Yazı için yığılmış konular arasında seçim yapmaya çalışırken Erdoğan’ın TESK Genel Kurulu’nda yaptığı konuşma başladı. Hem de olağan yayını keserek her konuşmasını veren TV kanallarını değil, internetten yayın yapan eleştirel kanallardan birisini dinliyorken başladı konuşma. İnanmazsınız aynen şöyle dedi: “… Türkiye’nin demokrasi konusunda eksiği, gediği, sıkıntısı yoktur…”. Sanırım bu iddialı cümleyi dünya üzerinde kurabilecek ikinci bir politikacı ya da yönetici bulmak zordur.

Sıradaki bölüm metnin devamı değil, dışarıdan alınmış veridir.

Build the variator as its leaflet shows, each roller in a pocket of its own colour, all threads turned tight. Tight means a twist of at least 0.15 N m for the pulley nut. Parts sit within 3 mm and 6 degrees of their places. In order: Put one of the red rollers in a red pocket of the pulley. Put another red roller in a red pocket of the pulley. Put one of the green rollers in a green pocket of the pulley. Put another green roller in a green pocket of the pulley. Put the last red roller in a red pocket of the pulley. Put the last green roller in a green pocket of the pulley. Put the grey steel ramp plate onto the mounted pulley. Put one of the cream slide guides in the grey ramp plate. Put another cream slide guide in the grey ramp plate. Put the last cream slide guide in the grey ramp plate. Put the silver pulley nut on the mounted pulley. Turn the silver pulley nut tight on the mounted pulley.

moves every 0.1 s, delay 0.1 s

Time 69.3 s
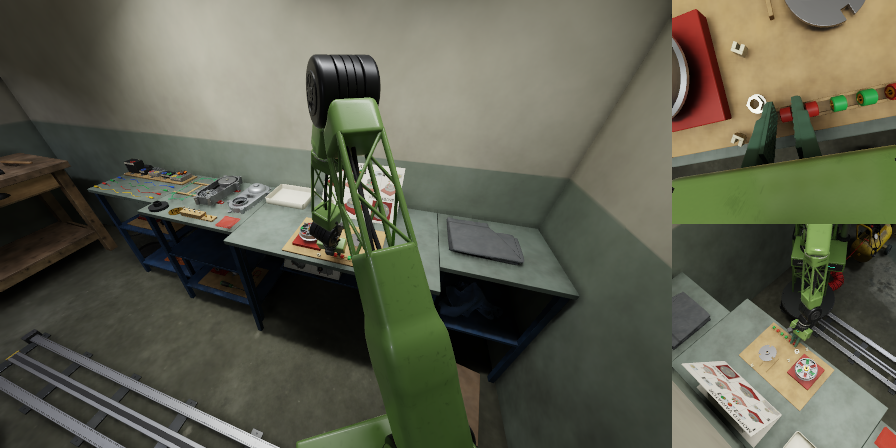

Belki de dünyanın en uzun, en haklı ve en barışçıl eylemi olan Cumartesi Anneleri’nin zorbaca engellendiği, siyasetçilerin, milletvekillerinin, öğrencilerin, her meslekten binlerce insanın haksız yere tutuklandığı, hâkimlerin otobüslerle yürütmenin ayağına götürüldüğü, tüm özgürlüklerin boğulduğu bir ülkede, nerede ise ekonomik değerlerinin tümünü kapsayan anonim şirketin başına kendisini, vekilliğine de damadını atayan bir ağızdan duymak adeta “yalanın iktidarı” kavramının somutlaşmış haliydi.

Erdoğan’ın konuşmasının ekonomiye ilişkin ilginç bir çerçevesi vardı. Ancak sonucu süper! “Bu kriz bizim krizimiz değil!” sanırım herkes rahatlamıştır! Bu cümleyi “Ekonomiyi bu noktaya kimler getirdi ise faturayı onlar ödesin” anlamında söylemediği açık. Eksik olan “bizim” derken kimi kastettiği ve krizin “kimin krizi” olduğunu söylememiş olması. Öyle ya, kriz kiminse faturayı o ödemeli. Vatandaşımızın artan gıda, eğitim, akaryakıt, doğalgaz, elektrik faturalarını kime göndereceğini bilmesi için, krizin kime ait olduğunun acilen açıklanması gerekir!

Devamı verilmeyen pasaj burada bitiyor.